Oct. 21 (Bloomberg) -- The Australian and New Zealand dollars are set for the biggest weekly declines against the yen in a month on concern European leaders will struggle to resolve the region’s debt crisis.
The South Pacific currencies are poised to drop against the dollar this week after commodities prices fell, sapping demand for riskier assets. Demand for the so-called Aussie was supported after a report showed Australia’s export prices gained in the third quarter.
“It is all about Europe, nothing else matters,” said Kurt Magnus, executive director of currency sales in Sydney at Nomura Holdings Inc., Japan’s biggest brokerage. “The market might be slightly short risk, short Aussie and short euro going into the weekend. The market is ready to be disappointed.”
The Australian dollar traded at 78.45 yen as of 2:21 p.m. in Sydney from 78.58 yen yesterday in New York. It’s set for a 1.8 percent weekly drop, the most since the week ended Sept. 23. The Aussie was at $1.0216 from $1.0228 yesterday, poised for a 1.2 percent decline this week.
New Zealand’s currency, traded at 60.89 yen from 60.93 yen. It’s on track to fall 2.1 percent this week, the most since the five-day period ended Sept. 23. The so-called kiwi bought 79.25 U.S. cents from 79.30.
The Thomson Reuters/Jefferies CRB Index of raw materials fell 1 percent yesterday, extending the loss for the week to 3 percent. The MSCI Asia Pacific Index was little changed after falling 1.9 percent yesterday.

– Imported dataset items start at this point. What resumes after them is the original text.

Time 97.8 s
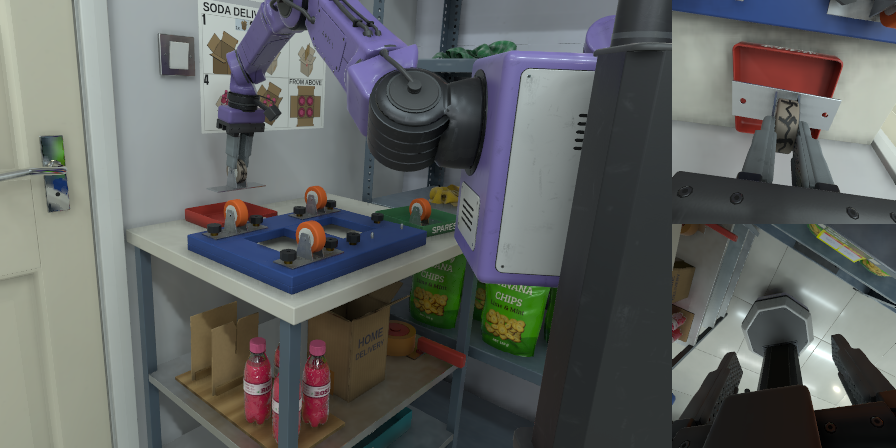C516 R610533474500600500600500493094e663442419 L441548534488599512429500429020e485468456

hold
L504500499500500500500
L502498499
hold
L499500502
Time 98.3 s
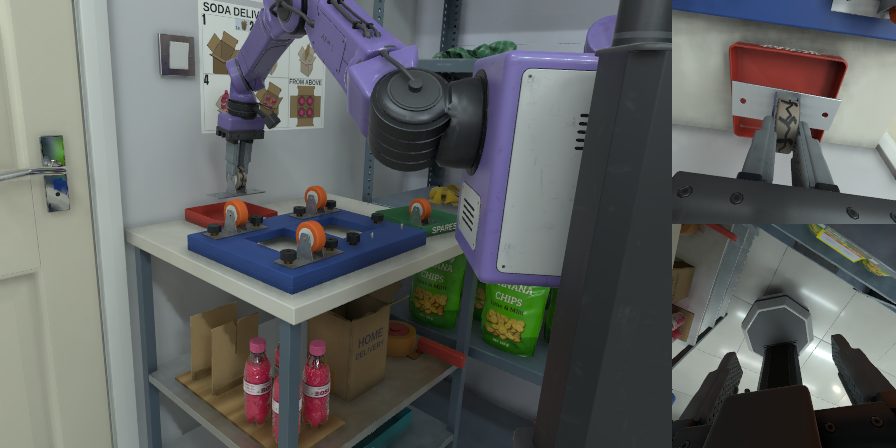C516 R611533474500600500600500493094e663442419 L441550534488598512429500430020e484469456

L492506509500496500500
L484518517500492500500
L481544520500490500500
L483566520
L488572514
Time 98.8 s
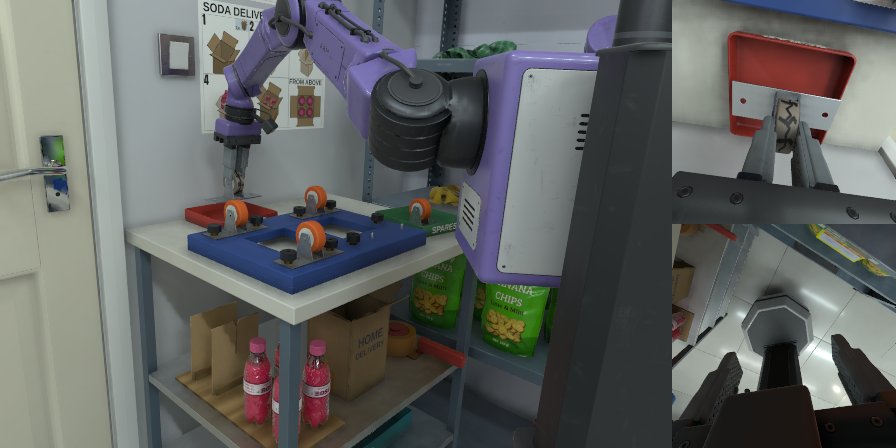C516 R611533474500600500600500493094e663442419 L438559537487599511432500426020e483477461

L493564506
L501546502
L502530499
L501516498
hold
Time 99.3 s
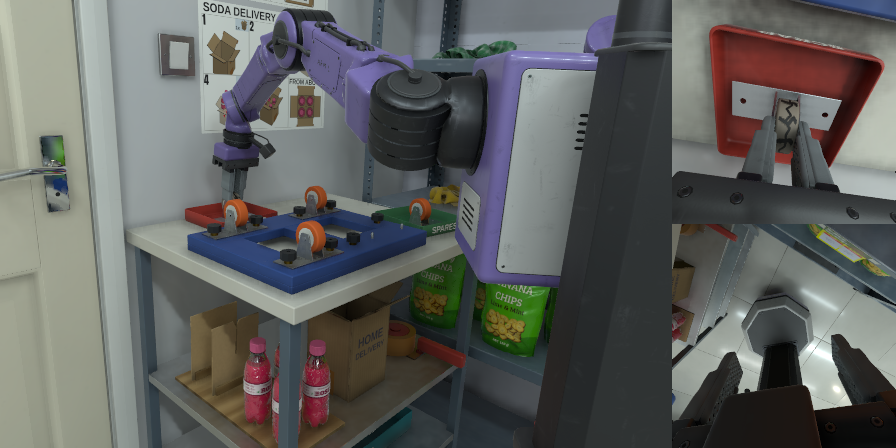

European Union leaders, who are gridlocked on how to solve the region’s sovereign debt crisis, will hold a second summit on Oct. 26, in addition to a meeting this weekend, in an effort to bridge differences between Germany and France.
German Chancellor Angela Merkel and French President Nicolas Sarkozy agreed to ask euro-area leaders to assess a “comprehensive and ambitious” package of measures to address the debt crisis this weekend in order to agree on the measures by Oct. 26, the German government spokesman Steffen Seibert said via e-mail.
European governments may deploy as much as 940 billion euros ($1.3 trillion) to contain the debt crisis by combining the temporary and planned permanent rescue funds, two people familiar with the discussions said.
The New Zealand dollar fell 1.2 percent in the past week, the worst performer among the 10 developed-nation currencies tracked by Bloomberg Correlation-Weighted Indexes. The Australian dollar is the second worst performer after dropping 0.8 percent over the same period.
The value of Australian exports rose in the three months through September, a government report showed today. The export price index advanced 4 percent from the second quarter, the Bureau of Statistics said in a report in Sydney today. Import prices were unchanged. Economists in a Bloomberg News survey forecast a 3.6 percent gain in exports and a 0.5 percent rise in imports.
“The prospects for the Australian dollar remain robust” over the medium term, Barclays Capital wrote in a report today. “Key supporting factors are likely to be positive interest rate differentials, elevated terms of trade and resilient economic growth in Asia.”
Benchmark interest rates are 4.75 percent in Australia and 2.5 percent in New Zealand, compared with as low as zero in the U.S. and Japan, attracting investors to the South Pacific nations’ higher-yielding assets. The risk in such trades is that currency market moves will erase profits.